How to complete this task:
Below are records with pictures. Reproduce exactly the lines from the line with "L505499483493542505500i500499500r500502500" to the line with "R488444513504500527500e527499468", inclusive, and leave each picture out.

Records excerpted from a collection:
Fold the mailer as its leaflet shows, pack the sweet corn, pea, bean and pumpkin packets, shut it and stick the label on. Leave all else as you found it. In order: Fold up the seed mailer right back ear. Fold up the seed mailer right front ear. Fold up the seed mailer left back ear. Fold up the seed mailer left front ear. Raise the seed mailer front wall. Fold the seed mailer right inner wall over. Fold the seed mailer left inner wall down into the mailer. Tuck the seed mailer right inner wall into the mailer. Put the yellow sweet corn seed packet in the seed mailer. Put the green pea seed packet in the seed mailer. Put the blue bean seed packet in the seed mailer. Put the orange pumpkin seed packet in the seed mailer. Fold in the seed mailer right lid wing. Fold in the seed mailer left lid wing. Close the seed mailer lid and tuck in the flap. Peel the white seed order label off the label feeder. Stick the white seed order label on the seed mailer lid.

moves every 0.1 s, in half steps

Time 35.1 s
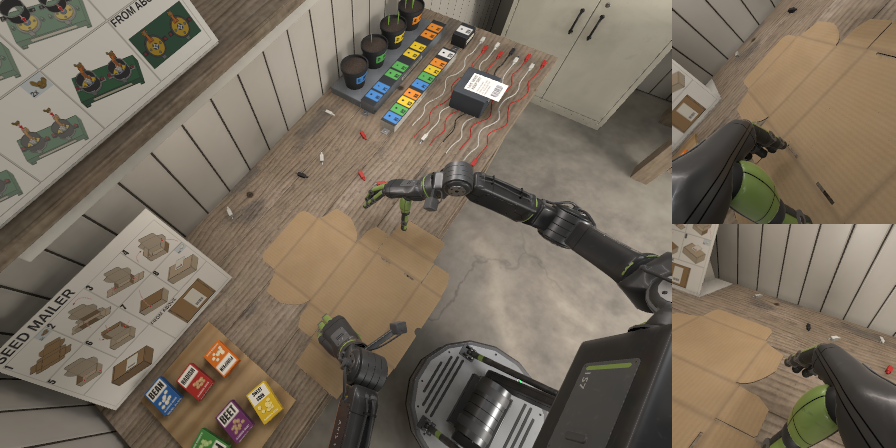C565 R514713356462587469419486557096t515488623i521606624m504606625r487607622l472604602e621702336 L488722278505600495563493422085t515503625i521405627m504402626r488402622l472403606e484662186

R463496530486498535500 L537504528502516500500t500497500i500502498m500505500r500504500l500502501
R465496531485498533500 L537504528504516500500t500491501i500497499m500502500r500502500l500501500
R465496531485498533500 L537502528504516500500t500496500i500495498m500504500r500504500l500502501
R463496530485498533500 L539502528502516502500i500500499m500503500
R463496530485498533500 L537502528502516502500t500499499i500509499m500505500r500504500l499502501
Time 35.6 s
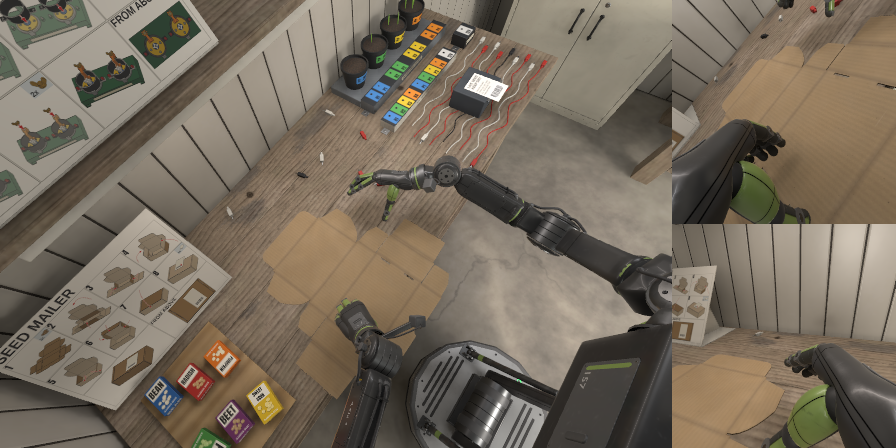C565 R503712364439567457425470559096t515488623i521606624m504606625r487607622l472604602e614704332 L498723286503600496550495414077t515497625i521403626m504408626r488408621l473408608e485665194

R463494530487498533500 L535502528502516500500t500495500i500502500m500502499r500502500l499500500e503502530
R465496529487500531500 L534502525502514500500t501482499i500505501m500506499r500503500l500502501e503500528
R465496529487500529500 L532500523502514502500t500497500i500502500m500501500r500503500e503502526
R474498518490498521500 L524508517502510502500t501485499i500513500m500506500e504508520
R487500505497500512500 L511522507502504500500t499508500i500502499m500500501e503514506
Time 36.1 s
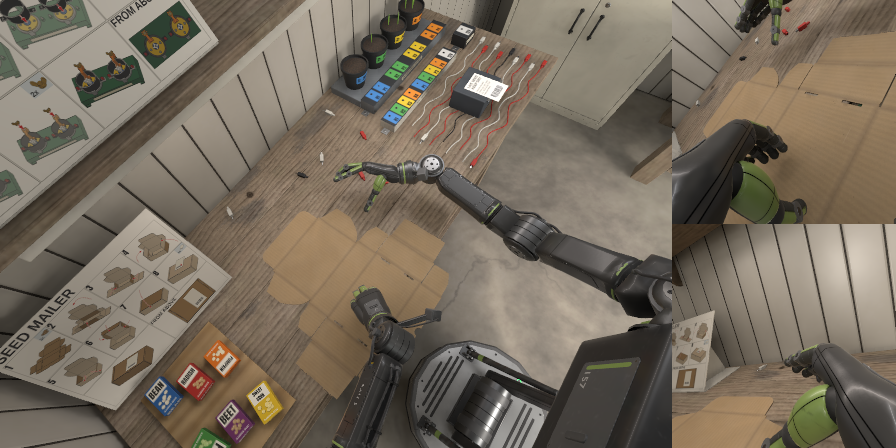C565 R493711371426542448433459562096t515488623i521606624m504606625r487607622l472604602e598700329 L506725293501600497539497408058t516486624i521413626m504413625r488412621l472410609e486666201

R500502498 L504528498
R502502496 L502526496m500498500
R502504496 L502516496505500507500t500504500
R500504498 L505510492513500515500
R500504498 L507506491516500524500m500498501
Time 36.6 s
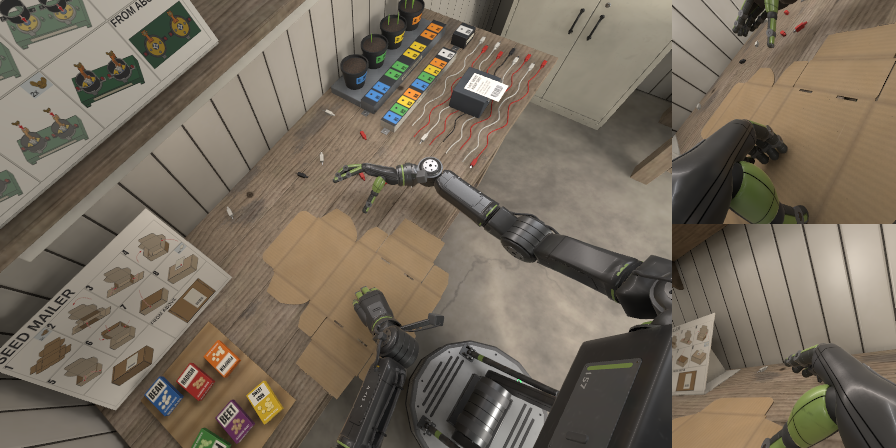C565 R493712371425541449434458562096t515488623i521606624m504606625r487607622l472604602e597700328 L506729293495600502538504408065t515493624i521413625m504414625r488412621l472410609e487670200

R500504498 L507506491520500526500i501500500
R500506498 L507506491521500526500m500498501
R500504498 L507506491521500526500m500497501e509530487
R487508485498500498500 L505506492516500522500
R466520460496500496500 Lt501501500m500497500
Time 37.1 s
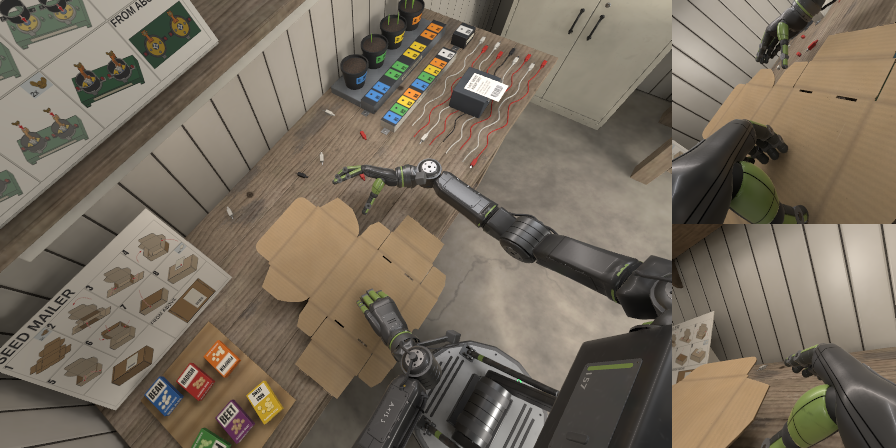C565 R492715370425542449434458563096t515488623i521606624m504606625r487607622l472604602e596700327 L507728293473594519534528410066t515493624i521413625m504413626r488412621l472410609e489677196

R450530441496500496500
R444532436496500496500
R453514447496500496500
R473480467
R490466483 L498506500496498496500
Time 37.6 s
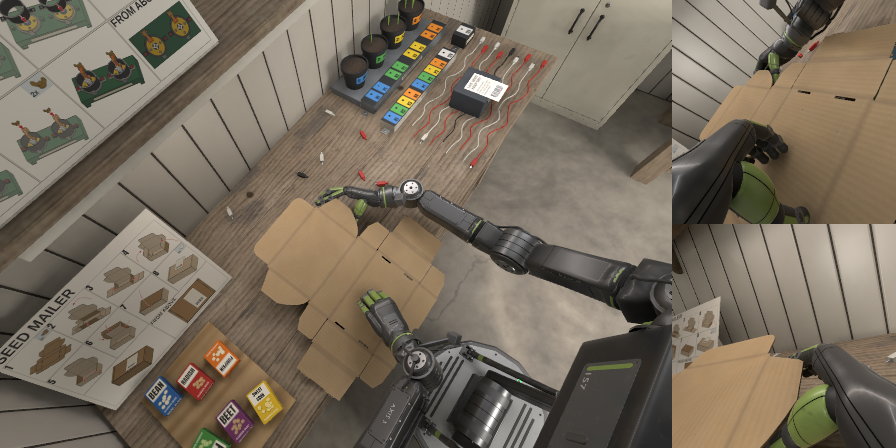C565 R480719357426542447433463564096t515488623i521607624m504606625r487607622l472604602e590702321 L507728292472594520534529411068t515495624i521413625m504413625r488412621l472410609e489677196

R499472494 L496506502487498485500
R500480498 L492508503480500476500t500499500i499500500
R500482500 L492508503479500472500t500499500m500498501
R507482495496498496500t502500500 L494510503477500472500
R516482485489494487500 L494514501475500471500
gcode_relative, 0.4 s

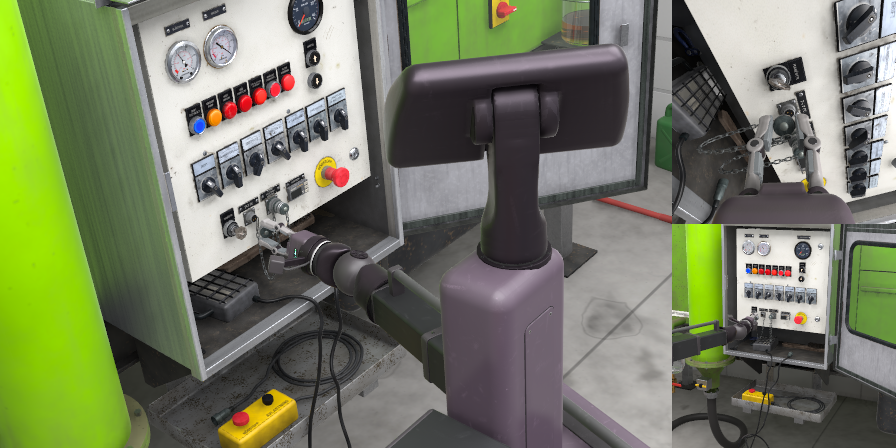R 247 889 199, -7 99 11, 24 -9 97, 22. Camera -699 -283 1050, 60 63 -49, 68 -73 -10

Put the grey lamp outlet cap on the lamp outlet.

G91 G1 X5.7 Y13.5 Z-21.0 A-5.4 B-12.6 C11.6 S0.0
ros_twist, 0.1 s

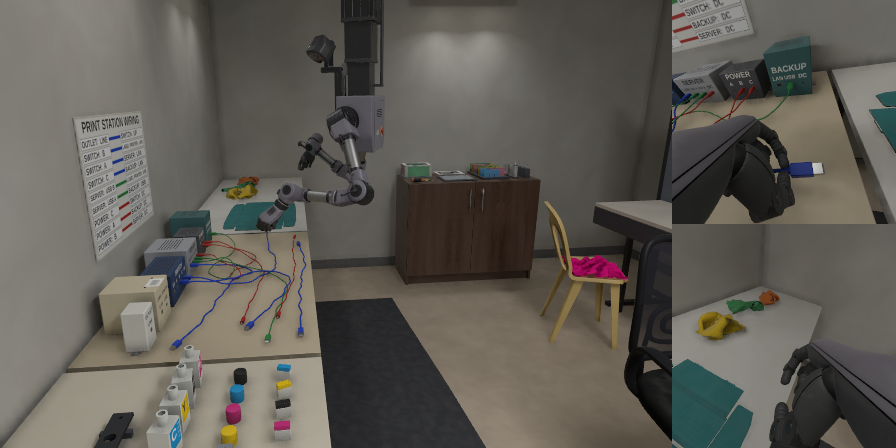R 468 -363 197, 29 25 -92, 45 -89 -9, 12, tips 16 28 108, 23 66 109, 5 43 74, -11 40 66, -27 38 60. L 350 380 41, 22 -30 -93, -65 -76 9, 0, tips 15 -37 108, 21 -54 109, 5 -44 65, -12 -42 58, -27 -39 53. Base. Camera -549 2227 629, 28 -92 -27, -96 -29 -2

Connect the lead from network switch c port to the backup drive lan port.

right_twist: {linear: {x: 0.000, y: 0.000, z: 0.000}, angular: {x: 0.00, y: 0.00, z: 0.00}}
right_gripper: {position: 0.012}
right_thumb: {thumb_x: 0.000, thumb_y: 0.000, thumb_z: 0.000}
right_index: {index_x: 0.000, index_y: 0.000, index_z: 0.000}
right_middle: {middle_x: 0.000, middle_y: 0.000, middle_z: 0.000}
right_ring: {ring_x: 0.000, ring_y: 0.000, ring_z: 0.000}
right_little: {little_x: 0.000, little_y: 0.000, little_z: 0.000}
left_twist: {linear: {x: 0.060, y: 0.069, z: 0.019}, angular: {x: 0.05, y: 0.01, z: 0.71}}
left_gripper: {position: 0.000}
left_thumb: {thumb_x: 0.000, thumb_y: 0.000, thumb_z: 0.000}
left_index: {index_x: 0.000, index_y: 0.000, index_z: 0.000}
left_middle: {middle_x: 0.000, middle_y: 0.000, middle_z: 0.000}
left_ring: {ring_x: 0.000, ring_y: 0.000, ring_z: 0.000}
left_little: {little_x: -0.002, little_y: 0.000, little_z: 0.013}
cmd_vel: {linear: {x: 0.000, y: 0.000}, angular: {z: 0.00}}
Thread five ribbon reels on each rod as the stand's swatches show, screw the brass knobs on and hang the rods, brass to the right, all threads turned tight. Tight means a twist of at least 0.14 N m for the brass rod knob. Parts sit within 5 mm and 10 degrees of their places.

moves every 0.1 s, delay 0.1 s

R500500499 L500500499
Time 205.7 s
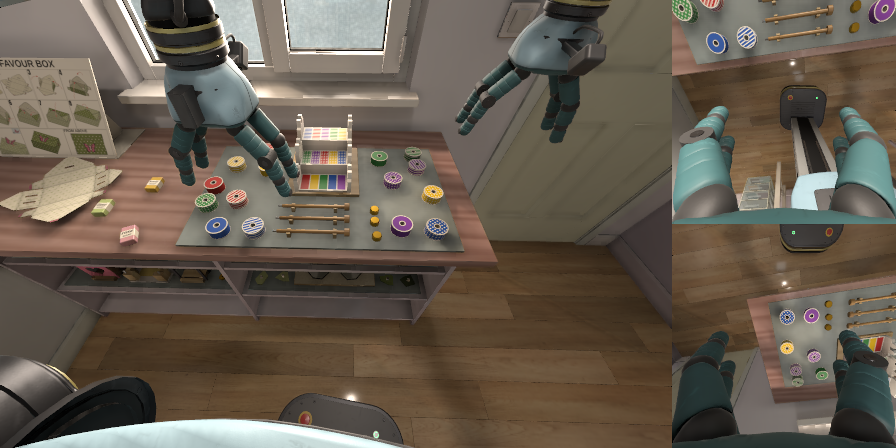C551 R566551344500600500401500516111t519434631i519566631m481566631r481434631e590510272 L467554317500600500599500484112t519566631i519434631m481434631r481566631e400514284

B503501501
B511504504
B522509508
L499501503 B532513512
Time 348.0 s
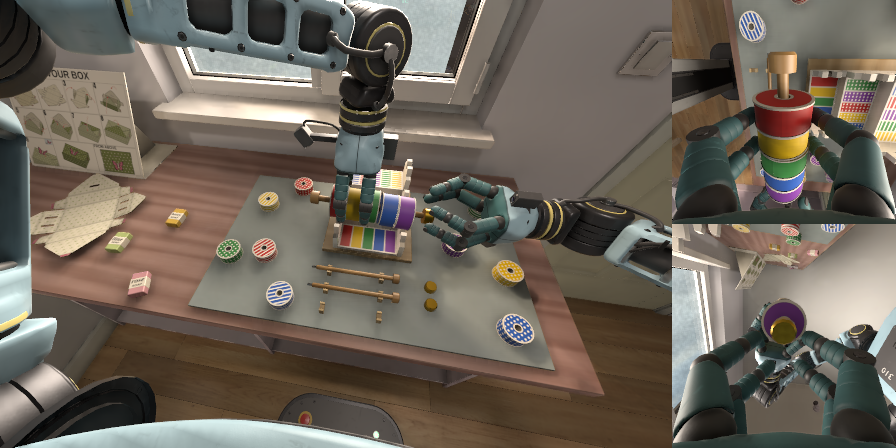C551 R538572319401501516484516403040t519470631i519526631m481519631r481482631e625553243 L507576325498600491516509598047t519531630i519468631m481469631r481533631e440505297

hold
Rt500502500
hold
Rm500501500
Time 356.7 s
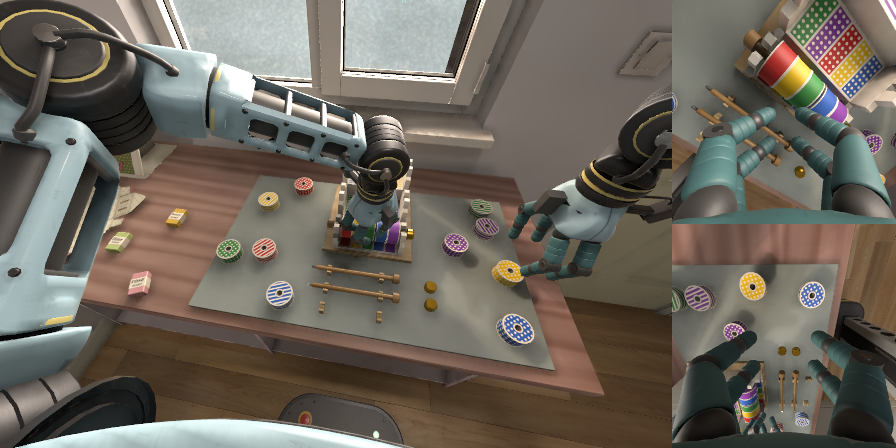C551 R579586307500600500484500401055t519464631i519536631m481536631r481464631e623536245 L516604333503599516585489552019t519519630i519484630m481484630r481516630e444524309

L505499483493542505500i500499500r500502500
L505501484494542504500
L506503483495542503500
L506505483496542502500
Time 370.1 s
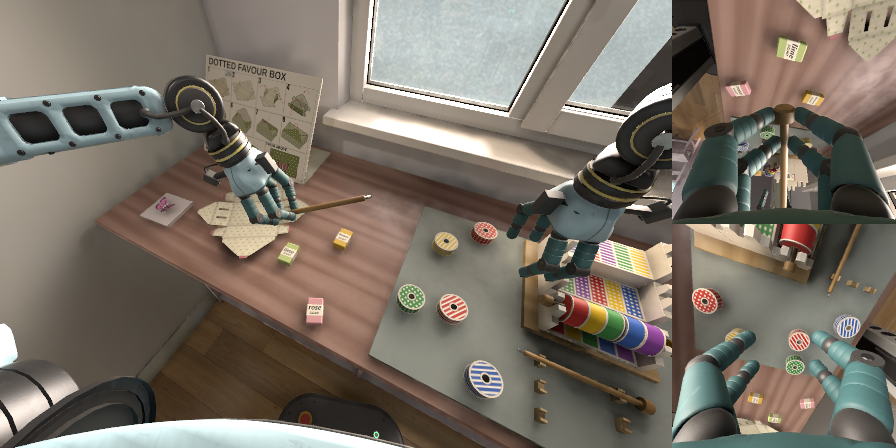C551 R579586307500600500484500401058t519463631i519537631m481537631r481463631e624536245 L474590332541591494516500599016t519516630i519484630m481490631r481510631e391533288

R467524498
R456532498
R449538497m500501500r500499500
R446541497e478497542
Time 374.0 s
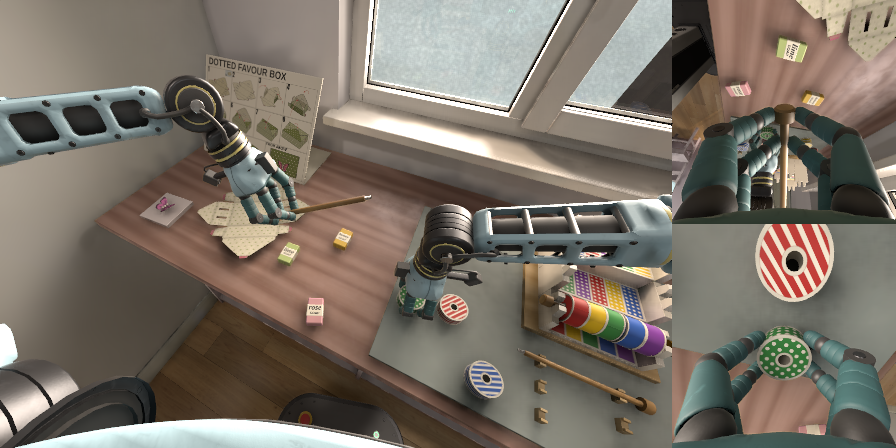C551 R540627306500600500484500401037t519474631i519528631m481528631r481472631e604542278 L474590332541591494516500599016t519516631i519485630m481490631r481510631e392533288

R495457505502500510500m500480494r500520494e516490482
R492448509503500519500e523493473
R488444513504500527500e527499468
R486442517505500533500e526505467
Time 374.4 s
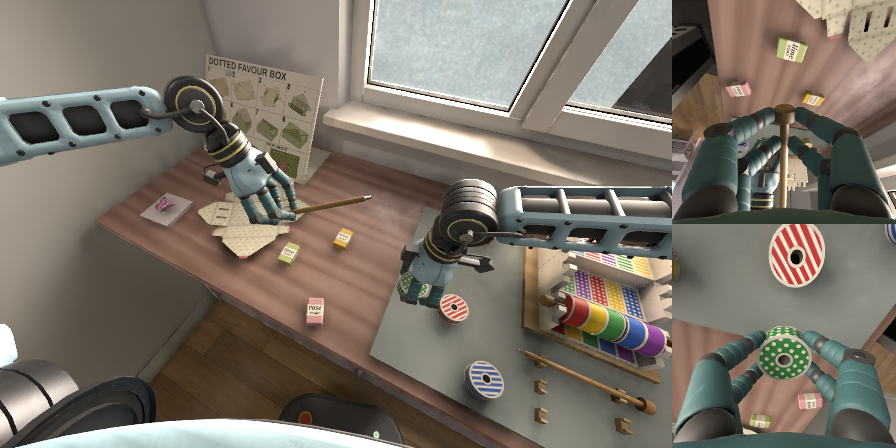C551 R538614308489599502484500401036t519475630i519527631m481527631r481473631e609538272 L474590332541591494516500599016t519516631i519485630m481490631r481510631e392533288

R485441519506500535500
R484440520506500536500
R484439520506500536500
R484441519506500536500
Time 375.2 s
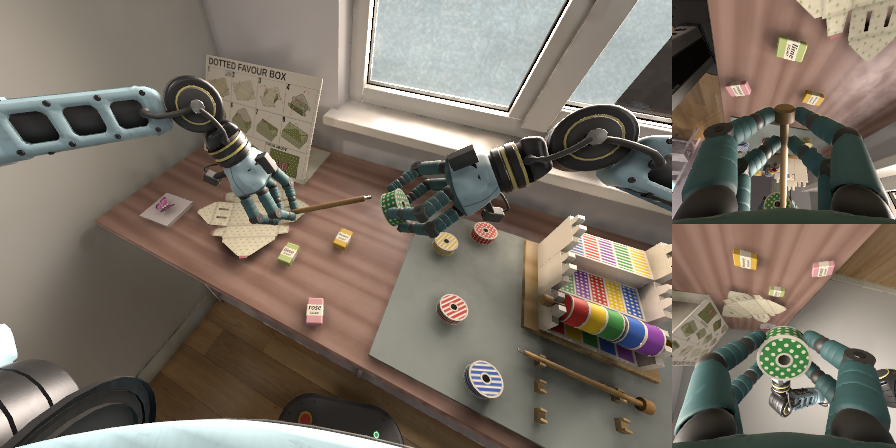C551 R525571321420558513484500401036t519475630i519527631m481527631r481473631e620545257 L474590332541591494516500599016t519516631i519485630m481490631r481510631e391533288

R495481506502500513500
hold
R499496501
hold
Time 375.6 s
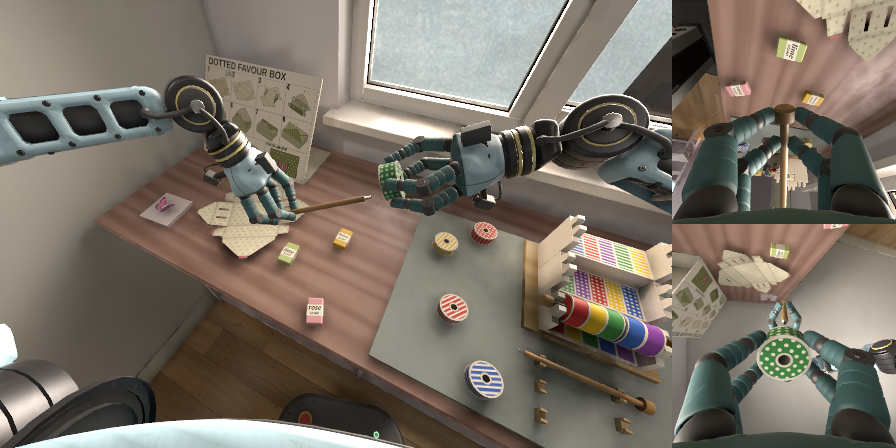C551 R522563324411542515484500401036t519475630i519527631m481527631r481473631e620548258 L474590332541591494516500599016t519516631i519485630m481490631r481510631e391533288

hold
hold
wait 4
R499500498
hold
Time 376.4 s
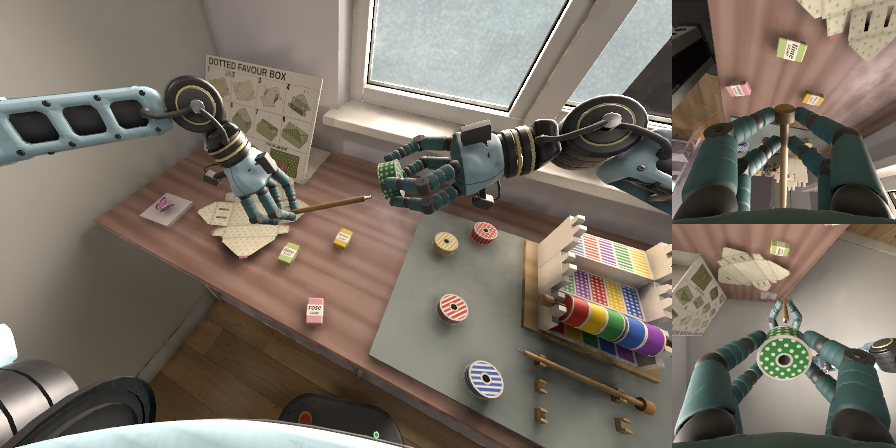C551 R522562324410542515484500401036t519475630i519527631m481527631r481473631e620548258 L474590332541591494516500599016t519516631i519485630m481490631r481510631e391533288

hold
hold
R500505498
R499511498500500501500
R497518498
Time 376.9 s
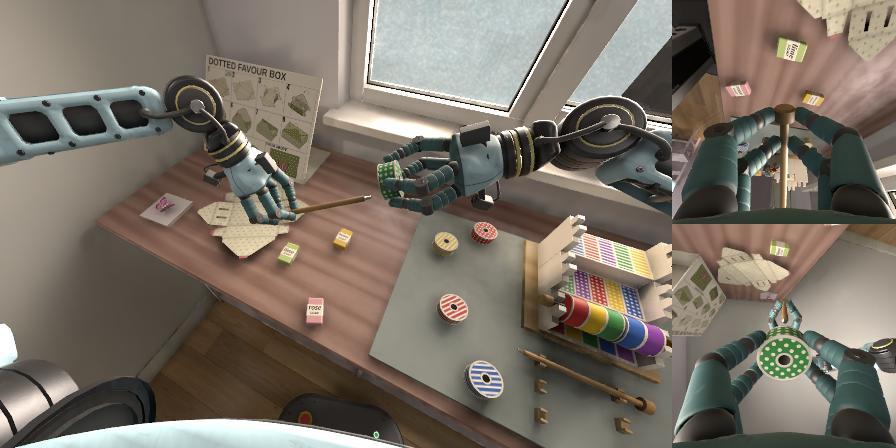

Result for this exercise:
L505499483493542505500i500499500r500502500
L505501484494542504500
L506503483495542503500
L506505483496542502500
Time 370.1 s
C551 R579586307500600500484500401058t519463631i519537631m481537631r481463631e624536245 L474590332541591494516500599016t519516630i519484630m481490631r481510631e391533288

R467524498
R456532498
R449538497m500501500r500499500
R446541497e478497542
Time 374.0 s
C551 R540627306500600500484500401037t519474631i519528631m481528631r481472631e604542278 L474590332541591494516500599016t519516631i519485630m481490631r481510631e392533288

R495457505502500510500m500480494r500520494e516490482
R492448509503500519500e523493473
R488444513504500527500e527499468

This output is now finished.